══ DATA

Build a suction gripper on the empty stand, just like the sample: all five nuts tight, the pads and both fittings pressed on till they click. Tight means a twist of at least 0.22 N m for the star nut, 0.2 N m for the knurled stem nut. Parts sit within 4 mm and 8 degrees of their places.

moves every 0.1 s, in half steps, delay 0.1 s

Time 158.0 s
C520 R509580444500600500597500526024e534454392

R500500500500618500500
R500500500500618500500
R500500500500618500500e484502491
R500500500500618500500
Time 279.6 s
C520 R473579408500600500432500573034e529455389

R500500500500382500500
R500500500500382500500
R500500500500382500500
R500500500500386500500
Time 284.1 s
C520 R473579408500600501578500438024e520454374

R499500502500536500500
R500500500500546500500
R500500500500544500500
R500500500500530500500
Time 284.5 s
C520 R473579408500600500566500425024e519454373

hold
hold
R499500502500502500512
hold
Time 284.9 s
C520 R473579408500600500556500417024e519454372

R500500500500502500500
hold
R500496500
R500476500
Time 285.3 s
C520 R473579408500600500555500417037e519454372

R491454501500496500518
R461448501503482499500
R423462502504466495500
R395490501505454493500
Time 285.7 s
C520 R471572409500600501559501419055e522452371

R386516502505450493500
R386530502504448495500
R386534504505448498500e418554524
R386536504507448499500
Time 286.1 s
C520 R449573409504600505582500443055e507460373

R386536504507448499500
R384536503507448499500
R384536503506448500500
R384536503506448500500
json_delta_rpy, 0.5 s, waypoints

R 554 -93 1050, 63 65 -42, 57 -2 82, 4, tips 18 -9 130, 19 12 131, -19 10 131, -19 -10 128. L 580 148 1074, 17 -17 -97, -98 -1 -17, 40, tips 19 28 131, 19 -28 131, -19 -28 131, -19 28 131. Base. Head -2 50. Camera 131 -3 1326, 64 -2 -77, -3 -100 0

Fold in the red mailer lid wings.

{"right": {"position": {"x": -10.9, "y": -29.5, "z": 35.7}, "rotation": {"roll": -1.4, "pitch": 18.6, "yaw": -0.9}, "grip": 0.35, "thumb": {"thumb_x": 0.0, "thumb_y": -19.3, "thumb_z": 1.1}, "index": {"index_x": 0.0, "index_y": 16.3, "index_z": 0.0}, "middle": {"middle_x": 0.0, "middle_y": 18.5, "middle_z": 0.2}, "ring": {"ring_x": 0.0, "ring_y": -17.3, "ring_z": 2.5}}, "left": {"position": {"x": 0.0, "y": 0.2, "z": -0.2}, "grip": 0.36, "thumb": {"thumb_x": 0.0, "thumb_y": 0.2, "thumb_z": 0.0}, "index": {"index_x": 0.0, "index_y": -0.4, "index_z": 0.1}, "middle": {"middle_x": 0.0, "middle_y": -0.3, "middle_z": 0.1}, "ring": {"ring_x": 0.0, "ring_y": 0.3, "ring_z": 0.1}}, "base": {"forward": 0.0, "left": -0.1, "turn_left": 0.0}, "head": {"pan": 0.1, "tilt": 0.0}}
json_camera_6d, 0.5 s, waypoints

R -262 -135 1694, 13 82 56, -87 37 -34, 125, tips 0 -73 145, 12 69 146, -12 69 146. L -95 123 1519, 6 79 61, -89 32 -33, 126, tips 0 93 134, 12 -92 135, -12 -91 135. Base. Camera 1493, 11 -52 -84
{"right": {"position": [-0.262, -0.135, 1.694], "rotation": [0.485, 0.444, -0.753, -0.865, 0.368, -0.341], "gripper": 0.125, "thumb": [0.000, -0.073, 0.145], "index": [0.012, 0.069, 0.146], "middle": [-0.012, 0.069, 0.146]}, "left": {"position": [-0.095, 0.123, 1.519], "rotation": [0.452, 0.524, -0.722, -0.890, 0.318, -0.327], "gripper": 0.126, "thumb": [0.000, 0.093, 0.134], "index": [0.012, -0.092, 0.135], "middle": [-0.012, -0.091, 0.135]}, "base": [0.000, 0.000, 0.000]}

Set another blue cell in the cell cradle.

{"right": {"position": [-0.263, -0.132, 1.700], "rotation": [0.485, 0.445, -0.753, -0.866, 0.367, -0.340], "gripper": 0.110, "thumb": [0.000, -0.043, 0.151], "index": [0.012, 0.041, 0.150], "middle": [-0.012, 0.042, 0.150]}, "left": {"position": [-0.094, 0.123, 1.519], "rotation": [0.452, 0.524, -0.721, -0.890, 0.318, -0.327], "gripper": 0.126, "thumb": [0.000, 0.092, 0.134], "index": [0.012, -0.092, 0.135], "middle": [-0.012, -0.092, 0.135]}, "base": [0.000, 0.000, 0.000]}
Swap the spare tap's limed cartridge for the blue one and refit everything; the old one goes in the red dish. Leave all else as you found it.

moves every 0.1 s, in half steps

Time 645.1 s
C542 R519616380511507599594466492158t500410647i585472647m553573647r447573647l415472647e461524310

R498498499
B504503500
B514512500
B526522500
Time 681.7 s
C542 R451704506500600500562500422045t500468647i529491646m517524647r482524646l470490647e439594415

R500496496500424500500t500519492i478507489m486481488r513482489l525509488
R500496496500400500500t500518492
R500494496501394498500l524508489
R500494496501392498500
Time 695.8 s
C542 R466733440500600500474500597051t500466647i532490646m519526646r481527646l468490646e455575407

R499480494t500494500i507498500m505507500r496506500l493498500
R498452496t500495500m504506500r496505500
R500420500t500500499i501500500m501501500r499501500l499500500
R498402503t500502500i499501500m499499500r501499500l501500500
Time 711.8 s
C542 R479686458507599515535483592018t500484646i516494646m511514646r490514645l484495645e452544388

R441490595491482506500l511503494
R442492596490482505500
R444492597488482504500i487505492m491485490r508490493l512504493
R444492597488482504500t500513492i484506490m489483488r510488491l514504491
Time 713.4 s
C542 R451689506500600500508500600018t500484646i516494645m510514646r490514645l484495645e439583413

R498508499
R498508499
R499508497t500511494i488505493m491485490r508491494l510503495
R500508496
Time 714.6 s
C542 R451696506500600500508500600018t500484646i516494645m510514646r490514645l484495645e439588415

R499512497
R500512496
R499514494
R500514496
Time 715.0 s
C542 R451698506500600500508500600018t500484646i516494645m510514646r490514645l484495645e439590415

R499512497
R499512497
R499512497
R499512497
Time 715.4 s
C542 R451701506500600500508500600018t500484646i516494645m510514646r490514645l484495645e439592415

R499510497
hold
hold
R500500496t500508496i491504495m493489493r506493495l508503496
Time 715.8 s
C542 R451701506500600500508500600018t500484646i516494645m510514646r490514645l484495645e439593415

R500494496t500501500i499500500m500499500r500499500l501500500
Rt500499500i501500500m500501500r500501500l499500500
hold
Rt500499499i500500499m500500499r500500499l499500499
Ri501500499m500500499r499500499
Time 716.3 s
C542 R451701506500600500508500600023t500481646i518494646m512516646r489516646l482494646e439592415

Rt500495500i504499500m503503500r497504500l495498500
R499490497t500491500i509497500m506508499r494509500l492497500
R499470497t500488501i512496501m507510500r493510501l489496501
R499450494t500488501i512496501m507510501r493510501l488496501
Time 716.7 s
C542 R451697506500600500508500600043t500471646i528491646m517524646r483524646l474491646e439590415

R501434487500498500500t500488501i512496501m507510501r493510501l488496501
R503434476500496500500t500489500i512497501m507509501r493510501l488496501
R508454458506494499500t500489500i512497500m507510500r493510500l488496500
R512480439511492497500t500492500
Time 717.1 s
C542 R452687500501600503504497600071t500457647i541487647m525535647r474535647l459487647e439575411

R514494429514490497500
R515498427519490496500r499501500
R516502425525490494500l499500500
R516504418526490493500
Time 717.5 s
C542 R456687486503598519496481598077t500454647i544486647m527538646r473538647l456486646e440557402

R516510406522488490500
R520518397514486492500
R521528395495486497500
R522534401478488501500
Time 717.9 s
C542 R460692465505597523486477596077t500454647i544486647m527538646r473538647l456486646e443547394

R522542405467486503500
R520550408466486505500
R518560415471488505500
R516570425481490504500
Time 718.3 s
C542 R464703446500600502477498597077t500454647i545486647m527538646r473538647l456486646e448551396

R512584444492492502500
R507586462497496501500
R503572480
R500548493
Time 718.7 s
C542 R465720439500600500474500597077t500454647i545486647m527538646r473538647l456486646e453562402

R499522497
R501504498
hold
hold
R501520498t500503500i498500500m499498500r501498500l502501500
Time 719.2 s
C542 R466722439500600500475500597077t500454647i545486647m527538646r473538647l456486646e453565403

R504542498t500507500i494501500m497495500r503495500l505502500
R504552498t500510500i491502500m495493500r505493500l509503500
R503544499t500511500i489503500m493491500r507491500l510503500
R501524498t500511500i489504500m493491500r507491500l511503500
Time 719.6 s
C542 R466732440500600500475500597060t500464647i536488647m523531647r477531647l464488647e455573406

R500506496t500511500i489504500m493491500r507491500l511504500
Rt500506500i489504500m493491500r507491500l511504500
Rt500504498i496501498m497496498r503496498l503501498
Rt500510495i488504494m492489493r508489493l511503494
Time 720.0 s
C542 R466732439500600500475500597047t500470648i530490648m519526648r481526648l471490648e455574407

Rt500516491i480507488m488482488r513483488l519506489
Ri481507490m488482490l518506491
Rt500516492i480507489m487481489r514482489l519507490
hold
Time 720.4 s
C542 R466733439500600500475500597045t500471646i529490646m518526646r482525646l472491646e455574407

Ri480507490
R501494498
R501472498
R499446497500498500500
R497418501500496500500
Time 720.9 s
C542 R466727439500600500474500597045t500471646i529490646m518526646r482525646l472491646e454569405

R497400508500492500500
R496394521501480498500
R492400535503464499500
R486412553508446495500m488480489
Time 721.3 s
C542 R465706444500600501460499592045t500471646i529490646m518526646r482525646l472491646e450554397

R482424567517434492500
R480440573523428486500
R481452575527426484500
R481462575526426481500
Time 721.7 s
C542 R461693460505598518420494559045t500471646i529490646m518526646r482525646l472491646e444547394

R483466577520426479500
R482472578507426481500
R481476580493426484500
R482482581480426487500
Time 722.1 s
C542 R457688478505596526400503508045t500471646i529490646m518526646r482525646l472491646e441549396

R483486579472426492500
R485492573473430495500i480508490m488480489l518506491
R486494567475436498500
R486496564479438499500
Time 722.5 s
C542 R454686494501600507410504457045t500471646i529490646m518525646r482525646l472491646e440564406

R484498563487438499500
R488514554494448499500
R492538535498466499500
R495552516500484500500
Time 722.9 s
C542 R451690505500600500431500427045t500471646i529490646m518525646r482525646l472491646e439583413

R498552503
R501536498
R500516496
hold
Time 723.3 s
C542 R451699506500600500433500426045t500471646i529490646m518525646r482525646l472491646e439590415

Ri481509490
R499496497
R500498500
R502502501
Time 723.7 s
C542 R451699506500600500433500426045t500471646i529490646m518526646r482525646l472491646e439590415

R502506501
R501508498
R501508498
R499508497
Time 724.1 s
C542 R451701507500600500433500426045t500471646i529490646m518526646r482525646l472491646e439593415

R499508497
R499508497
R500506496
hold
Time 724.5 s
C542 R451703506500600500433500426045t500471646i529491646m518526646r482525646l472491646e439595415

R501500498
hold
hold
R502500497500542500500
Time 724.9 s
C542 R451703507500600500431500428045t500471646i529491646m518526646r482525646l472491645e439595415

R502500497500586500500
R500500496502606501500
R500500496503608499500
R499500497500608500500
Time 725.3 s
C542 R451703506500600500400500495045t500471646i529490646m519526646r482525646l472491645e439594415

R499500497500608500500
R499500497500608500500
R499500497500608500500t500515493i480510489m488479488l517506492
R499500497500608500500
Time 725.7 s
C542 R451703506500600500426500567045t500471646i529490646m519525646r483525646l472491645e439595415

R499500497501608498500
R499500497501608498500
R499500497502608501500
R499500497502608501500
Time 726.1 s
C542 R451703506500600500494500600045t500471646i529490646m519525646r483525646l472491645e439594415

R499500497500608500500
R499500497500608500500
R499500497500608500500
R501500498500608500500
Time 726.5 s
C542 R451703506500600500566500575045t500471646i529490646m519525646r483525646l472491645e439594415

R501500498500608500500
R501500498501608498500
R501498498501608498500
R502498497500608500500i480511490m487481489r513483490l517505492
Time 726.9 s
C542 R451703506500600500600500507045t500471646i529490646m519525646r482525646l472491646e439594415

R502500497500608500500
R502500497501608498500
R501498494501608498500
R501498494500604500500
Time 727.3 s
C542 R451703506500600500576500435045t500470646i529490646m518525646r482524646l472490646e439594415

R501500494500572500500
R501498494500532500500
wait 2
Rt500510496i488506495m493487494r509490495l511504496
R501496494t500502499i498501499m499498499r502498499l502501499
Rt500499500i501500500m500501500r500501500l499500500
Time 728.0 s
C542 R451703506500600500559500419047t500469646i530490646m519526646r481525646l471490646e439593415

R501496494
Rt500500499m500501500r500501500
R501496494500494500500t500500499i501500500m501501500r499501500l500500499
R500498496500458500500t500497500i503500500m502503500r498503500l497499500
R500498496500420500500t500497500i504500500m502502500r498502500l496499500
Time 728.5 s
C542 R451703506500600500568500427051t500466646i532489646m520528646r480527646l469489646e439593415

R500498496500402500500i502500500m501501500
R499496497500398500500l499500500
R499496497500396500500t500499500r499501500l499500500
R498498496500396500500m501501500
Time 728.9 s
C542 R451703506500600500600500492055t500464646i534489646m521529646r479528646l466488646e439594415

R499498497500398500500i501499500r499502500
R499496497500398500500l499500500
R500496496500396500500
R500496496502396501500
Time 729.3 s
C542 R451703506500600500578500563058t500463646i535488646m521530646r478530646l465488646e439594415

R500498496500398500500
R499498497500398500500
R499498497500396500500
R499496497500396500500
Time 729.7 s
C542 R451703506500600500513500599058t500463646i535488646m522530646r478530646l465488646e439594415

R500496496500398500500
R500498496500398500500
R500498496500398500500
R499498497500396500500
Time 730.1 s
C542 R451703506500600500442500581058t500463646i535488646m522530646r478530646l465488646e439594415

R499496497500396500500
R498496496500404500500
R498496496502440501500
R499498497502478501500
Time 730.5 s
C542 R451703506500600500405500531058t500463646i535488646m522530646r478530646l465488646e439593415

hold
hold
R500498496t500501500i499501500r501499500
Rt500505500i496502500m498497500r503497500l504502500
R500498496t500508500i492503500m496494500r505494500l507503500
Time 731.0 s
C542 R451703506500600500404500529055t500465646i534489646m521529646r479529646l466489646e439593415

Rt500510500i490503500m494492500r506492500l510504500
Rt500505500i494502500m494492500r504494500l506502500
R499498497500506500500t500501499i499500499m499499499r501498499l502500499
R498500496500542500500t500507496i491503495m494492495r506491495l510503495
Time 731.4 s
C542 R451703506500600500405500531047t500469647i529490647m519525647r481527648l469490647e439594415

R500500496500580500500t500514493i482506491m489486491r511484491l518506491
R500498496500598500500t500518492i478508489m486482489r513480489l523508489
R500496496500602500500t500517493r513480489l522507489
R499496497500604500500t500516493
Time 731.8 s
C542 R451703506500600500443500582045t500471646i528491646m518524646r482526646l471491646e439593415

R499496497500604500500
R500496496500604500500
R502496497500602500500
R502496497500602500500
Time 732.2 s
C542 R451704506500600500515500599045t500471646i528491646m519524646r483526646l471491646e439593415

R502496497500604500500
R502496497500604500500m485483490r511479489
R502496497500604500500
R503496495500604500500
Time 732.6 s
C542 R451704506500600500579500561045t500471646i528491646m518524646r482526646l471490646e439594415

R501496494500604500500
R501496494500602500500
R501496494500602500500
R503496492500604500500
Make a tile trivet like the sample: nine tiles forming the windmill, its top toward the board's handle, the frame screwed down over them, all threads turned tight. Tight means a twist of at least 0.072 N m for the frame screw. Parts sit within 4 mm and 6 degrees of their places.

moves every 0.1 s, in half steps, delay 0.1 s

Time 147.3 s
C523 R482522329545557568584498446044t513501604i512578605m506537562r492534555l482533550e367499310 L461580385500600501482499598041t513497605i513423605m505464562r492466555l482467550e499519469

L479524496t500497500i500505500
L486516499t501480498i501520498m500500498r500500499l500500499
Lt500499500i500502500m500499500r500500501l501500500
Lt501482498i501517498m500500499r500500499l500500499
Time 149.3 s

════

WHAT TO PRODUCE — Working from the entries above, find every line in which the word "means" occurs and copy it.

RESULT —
Build a suction gripper on the empty stand, just like the sample: all five nuts tight, the pads and both fittings pressed on till they click. Tight means a twist of at least 0.22 N m for the star nut, 0.2 N m for the knurled stem nut. Parts sit within 4 mm and 8 degrees of their places.
Make a tile trivet like the sample: nine tiles forming the windmill, its top toward the board's handle, the frame screwed down over them, all threads turned tight. Tight means a twist of at least 0.072 N m for the frame screw. Parts sit within 4 mm and 6 degrees of their places.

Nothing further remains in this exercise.